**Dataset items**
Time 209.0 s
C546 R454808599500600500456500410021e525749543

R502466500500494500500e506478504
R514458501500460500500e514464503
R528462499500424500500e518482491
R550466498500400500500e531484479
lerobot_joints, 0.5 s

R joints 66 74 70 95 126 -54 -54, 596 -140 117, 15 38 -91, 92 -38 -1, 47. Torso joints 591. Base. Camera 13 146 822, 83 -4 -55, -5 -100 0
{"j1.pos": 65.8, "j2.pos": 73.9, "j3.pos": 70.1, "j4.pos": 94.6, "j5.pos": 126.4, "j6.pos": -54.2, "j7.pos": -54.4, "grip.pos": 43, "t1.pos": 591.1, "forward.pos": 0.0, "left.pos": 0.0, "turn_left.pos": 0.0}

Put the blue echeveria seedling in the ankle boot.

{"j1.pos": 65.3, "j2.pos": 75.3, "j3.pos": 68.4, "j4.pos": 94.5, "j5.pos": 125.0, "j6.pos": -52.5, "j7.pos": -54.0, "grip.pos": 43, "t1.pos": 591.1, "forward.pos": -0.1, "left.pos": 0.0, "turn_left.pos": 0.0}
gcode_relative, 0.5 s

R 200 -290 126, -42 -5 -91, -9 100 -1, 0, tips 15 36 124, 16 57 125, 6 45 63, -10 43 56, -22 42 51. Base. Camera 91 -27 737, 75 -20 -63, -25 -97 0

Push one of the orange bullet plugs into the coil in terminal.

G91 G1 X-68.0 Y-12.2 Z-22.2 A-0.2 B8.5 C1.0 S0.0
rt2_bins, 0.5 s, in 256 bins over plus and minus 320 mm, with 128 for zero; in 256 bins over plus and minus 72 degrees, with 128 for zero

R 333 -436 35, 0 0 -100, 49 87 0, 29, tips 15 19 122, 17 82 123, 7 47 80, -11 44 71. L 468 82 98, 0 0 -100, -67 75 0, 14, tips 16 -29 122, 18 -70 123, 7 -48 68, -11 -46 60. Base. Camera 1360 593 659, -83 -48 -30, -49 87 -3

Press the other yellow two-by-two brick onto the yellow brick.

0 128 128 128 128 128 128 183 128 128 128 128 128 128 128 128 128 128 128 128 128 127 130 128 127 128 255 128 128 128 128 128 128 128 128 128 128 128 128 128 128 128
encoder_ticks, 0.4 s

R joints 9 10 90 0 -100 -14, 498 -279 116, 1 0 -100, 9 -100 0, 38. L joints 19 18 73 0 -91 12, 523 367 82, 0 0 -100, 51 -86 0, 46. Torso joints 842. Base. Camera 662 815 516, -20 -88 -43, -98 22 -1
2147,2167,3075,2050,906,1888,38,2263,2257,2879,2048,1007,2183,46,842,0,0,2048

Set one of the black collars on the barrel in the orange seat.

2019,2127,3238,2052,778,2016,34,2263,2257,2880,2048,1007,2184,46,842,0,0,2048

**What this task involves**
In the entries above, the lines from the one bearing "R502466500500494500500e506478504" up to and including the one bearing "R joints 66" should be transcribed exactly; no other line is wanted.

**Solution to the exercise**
R502466500500494500500e506478504
R514458501500460500500e514464503
R528462499500424500500e518482491
R550466498500400500500e531484479
lerobot_joints, 0.5 s

R joints 66 74 70 95 126 -54 -54, 596 -140 117, 15 38 -91, 92 -38 -1, 47. Torso joints 591. Base. Camera 13 146 822, 83 -4 -55, -5 -100 0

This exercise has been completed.